Title (English): Sword Art Online: Lost Song
Title (Japanese): ソードアート・オンライン ーロスト・ソングー
Developer/Publisher: Artdink/Bandai Namco
Genre: Action RPG
Platforms: Playstation 4, Playstation Vita
Following the relative success of Sword Art Online: Hollow Fragment, Bandai Namco decided to give the West Sword Art Online: Lost Song, to continue the trend of the West getting large influxes of Japanese games. For North America, this also marked the first time a Sword Art Online game has been sold in physical form, as Sword Art Online: Hollow Fragment was digital only. In Japan, Lost Song released on PS3 and Playstation Vita. For the West, we got the Vita version, but Bandai Namco decided to port the PS3 version onto PS4 instead of releasing it on the flagging PS3. A new developer was responsible for creating Lost Song and it has a different style of gameplay than its predecessors. While Sword Art Online: Infinity Moment, and Sword Art Online: Hollow Fragment focused more on the style of gameplay you would find in traditional MMOs, Lost Song opts for more action. How would this turn out? Let’s find out!

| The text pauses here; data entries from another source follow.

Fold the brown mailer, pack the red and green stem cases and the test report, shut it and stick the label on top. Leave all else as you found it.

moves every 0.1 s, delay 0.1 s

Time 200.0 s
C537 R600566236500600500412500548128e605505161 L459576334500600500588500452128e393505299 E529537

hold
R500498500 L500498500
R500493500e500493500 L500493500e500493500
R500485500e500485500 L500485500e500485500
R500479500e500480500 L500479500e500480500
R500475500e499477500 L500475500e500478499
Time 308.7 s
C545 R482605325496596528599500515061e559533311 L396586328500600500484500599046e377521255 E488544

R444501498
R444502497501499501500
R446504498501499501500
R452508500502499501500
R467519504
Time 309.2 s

*I only play the Sword Art Online games. I only have basic knowledge of the light novels and anime.
Story and Characters:
The game takes place in Alfheim Online (ALO), the second arc of the Sword Art Online story. The story of Lost Song was written by Reki Kawahara, the author of the Sword Art Online light novels. Ignoring the storyline established in the light novels and anime, the game follows the story following Sword Art Online: Hollow Fragment. The story of Lost Song is pretty simple. Kirito joins ALO along with everyone else from Sword Art Online, and the game starts a few months after he joins in. ALO has just introduced a major update, including a brand new area called Svart Alfheim. Kirito and the others rush to beat this new area. In the meantime, Kirito also becomes interested in a player called Seven, the leader of Shamrock, the most powerful guild in Alfheim Online. In the real world, Seven is a brilliant young scientist, and she is also an idol. Kirito hopes to learn more about virtual reality from her, which is only possible if he is able to join Shamrock.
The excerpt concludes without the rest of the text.